Time to go home too soon,... Dad told us we had a new baby sister. I didn’t want to look at her, she had such a red face, but Mrs. Robertson made me. She said my Mom would be upset if I didn’t welcome her. I know what I’ll have to do!... "take the baby and put her to sleep"... "the baby is crying, pick up the wee thing and rock her in the rocking chair"... I’m never going to have any babies, I know that much! Maybe Rene wants some of her Moms and Dads to have a new baby, so I’ll give it to her. I have so many outfits, some blue, some pink, so she can name it either a boy or girl. I hope Rene’s mom didn’t find out how many dill pickles
we ate out of the barrel last week-end. We pretended we had to go the toilet
(they have a chemical one in the basement), along the way we couldn’t resist
tasting a fat dill pickle and took another to eat under the feather quilts.
Maybe dill pickles make you giggle!... cause we couldn’t stop!
We were still laughing at her brother. After supper a mouse ran across the kitchen floor. We squealed and Rene’s Mum chased it with a broom, but she chased it right up Gordon’s pant leg! He grabbed it and out dropped one dead mouse!... We were just glad someone caught it so we could get down from the chair! Page 80 - that’s more dolls than Rene has. This is Johnny - I put him on Page 80 "cause this chapter is about Scotland and Johnny is from Scotland.
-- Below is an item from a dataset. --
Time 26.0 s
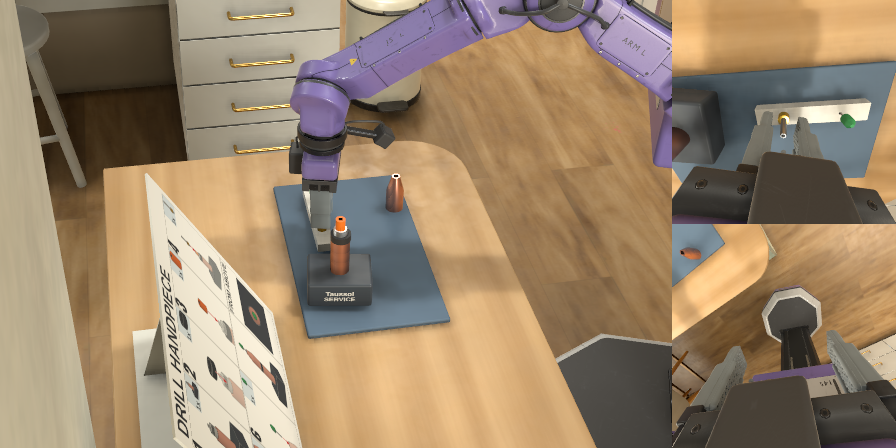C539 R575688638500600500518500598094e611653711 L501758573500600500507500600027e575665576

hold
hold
He was my Dad’s friend when they went to school in Golspie, worked together on Drumuie farm before they both came to Canada. We sure liked to see his 1925 blue Ford Coupe coming in the lane. He always had a bag of candy in the back window for us kids. Dad and Johnny have to get their chanters out to play the old Scottish tunes. Sometimes we have a Ceilidh (I had to look that up in Mum’s Aberdeen Joke Book to see how to spell it.) It means to have a party! I think Dad and Johnny had a "Ceilidh" all by themselves once. Mom took the younger kids to Weyburn to stay at Melville’s for a "holiday". She said I had to stay home to help Dad cook ‘cause "he’s useless in the kitchen!"
Johnny came over to help too. They decided to have "Mince and Taties" for supper. I helped mince the beef in Mum’s big meat grinder. They had to help turn it, it was too tough for me to grind. They laughed a lot so it seemed like a party. They didn’t have any of Mum’s dandelion wine from the well either! We have lots of parties at our house. Mum is such a good cook, people love to come to our farm for Sunday suppers. Mum has to set the table twice ‘cause our kitchen table only has room for twelve. Dad made a long bench for the back of the table so we have to sit close together if company comes.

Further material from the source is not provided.